Ecosystem integrations

  • VS Code — the Python extension's "Jupyter" feature runs .ipynb files using only ipykernel. Skip JupyterLab entirely if you prefer VS Code.
  • PyCharm Professional — native notebook editor; uses the project's Python interpreter as the kernel.
  • papermill — parametrised notebook execution. The standard CI-friendly path.
  • jupytext — pair .ipynb with .py / .md / .Rmd for diffable source.
  • nbstripout — git filter that strips outputs on commit.
  • jupyter-cache — incremental notebook re-execution for publishing pipelines.
  • nbvalpytest plugin that re-executes a notebook and compares outputs as a test.
  • voila — turn a notebook into a standalone web app (no code cells visible).
  • quarto — scientific publishing tool that ingests .ipynb and renders HTML/PDF/EPUB.
  • JupyterBook / MyST — multi-notebook book/site builders.
  • google-colab — Google's hosted Jupyter with free GPU; uses Jupyter's protocols but is a fork of the frontend.
  • kaggle-notebooks — Kaggle's hosted variant; similar protocol-level compatibility.

When NOT to use this

  • Production code paths. Notebooks are exploratory tools — not deployment artefacts. Extract the code into a .py module, write tests, and import the module from the notebook for prototyping. Running papermill in production is fine for reports, not for services.
  • Long-lived background jobs. A kernel pinned to a browser tab is not a job runner.
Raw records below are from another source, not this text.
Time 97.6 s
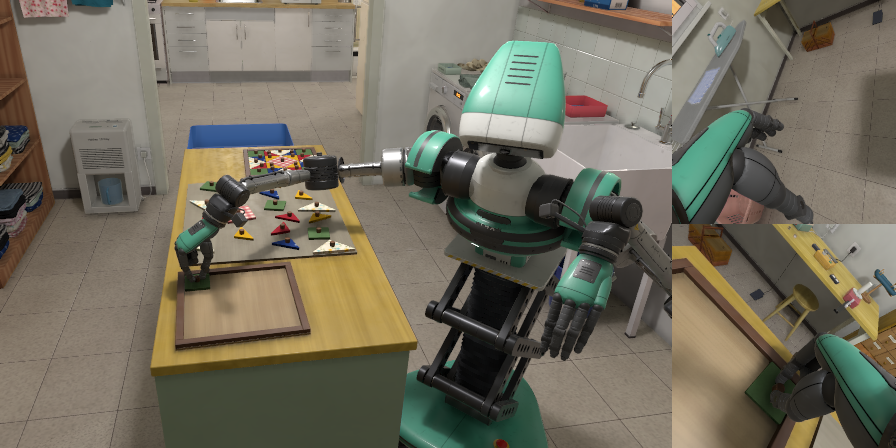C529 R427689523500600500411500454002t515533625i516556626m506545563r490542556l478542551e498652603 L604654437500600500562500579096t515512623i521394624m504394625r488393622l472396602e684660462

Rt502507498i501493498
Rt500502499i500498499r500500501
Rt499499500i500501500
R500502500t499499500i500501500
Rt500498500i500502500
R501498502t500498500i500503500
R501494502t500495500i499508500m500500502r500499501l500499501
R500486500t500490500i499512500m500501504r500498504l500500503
Use Airflow, Prefect, or plain cron + a Python script.
  • Source-controlled multi-developer collaboration on the same file. .ipynb merge conflicts are a recurring source of pain even with jupytext and nbstripout. Pair with a per-feature notebook convention or use a real IDE.
  • Strict reproducibility. Cells can be executed out of order; "Restart kernel and run all" is the only reproducible mode and is easy to forget. For reproducibility-first workflows, consider marimo (cells form a DAG and re-run automatically).
  • Tight performance loops. The kernel's I/O round-trip adds ~1 ms per cell; that's invisible in interactive use but disqualifying for inner loops. Run hot code in .py files.